FDA Seeks Collaboration on Medical Device Security

The U.S. Food and Drug Administration (FDA) on Tuesday put out a call for ideas and input on how best to secure medical devices and the healthcare system from cyber attack.

The FDA is calling for private and public sector collaboration to address medical device security.
The FDA is calling for private and public sector collaboration to address medical device security. (Image courtesy of Google.)

In a federal notice, the FDA announced that it will hold an October workshop entitled “Collaborative Approaches for Medical Device and Healthcare Cybersecurity.” It also solicited input from stakeholders within the government and from the public health sector on medical device and healthcare cyber security.

The workshop is scheduled for October 21 and 22 and will run from 9:00 AM to 5:00PM at the National Intellectual Property Rights Coordination Center Auditorium in Arlington, Virginia.

link_scaled [Read more Security Ledger coverage of connected medical devices here.]
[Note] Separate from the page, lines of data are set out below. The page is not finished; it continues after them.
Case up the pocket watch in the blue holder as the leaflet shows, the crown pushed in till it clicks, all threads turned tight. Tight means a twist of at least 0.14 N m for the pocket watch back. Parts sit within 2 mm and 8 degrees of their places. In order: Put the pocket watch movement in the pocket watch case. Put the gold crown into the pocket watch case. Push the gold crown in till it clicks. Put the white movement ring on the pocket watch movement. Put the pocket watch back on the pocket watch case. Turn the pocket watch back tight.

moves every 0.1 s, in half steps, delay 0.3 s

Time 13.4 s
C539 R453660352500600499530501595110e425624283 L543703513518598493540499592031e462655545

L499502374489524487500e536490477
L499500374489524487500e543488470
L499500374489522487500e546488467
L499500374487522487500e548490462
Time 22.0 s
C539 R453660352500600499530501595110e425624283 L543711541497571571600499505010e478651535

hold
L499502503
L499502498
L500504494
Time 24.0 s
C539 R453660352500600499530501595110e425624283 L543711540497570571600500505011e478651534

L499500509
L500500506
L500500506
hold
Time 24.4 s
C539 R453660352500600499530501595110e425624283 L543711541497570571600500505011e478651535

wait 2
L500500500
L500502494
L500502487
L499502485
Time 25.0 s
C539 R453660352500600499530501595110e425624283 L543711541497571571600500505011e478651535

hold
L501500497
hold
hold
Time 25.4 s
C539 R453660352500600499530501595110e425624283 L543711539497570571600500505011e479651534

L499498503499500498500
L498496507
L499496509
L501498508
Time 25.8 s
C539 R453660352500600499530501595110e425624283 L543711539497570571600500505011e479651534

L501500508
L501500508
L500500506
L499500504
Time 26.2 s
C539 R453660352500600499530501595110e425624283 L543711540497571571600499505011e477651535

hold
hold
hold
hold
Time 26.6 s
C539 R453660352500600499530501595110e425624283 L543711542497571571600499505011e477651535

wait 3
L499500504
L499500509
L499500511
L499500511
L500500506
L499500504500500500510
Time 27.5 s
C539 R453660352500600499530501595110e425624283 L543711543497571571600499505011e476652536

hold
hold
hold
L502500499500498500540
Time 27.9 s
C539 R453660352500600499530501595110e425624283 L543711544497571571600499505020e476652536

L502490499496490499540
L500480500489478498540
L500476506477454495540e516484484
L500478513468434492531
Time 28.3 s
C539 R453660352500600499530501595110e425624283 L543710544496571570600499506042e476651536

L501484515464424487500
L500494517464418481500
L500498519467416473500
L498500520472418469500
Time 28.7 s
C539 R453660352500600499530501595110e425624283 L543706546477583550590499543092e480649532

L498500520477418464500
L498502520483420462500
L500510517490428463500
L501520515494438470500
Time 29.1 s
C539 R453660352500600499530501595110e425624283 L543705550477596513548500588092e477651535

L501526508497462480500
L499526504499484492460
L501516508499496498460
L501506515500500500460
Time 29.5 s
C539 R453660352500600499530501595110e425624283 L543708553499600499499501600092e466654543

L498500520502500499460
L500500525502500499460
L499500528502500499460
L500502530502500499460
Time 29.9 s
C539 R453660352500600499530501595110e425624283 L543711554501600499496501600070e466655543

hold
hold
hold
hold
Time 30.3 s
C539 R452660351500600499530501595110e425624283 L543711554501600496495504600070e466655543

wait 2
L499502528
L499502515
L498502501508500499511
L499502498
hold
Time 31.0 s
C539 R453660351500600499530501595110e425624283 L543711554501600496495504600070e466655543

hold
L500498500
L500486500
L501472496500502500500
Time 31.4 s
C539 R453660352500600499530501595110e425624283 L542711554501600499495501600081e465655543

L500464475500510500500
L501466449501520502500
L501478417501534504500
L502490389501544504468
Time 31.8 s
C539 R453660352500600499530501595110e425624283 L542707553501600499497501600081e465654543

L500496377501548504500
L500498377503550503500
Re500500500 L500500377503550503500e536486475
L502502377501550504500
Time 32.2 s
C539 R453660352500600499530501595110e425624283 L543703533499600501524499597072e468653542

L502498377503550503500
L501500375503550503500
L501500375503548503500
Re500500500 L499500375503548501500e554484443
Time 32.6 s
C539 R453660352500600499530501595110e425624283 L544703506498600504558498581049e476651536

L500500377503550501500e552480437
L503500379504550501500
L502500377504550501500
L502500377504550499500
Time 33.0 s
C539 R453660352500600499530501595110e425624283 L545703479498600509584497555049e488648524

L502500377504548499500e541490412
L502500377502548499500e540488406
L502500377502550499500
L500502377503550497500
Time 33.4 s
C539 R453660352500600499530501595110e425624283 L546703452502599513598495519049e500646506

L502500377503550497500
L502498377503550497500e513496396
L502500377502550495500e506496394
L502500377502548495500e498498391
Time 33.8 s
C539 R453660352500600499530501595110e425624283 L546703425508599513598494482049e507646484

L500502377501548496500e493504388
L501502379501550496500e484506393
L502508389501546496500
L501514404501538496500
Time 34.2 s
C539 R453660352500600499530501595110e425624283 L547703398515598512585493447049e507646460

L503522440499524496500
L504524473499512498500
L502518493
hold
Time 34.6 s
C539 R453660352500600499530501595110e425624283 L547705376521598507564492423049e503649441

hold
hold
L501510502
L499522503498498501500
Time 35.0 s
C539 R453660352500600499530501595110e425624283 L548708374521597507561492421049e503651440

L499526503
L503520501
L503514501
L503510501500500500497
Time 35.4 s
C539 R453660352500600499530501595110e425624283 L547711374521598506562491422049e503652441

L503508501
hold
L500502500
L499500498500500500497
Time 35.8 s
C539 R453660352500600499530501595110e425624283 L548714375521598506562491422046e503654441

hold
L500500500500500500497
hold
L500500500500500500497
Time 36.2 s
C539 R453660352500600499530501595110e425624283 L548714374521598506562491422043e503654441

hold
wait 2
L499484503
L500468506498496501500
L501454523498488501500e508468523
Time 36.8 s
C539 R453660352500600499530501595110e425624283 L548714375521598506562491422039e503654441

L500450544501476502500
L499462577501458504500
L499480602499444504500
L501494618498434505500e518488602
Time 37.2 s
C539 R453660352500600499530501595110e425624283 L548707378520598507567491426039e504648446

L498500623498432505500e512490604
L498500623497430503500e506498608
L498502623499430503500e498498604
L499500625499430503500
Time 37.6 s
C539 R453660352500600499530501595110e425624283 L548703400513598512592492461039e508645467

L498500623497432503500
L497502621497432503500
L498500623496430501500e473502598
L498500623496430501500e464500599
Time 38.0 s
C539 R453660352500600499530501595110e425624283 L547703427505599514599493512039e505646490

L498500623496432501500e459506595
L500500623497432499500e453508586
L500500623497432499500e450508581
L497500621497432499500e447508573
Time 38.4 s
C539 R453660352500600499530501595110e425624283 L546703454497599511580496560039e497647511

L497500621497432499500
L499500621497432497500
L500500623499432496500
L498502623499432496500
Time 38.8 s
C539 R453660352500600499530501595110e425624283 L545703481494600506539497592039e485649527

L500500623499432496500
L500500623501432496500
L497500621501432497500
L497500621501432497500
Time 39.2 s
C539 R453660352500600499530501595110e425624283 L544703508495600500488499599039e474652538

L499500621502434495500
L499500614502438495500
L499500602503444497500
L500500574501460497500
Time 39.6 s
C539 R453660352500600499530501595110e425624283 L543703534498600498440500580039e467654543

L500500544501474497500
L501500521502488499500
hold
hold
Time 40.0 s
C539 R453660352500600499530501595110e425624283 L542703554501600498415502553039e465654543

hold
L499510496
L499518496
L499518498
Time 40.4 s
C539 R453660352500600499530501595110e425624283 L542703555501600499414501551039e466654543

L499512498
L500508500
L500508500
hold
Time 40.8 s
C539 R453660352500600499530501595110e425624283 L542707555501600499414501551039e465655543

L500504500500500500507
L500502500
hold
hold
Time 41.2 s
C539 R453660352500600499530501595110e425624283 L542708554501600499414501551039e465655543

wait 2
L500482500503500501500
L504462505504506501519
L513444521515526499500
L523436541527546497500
The Department of Health and Human Services (HHS) is looking for ideas about how best to implement aspects of both Executive Order 13636 for“Improving Critical Infrastructure” and follow-on guidance like the National Institute of Standards and Technology’s (NIST’s) “Framework for Improving Critical Infrastructure Cybersecurity.” HHS is responsible for adapting the framework to the public health sector. A top priority is agreeing on terms to talk about information security risks in the context of healthcare.

“Developing a common lexicon is critical to this public-private collaboration to address and manage medical device cybersecurity risks,” the FDA notice said.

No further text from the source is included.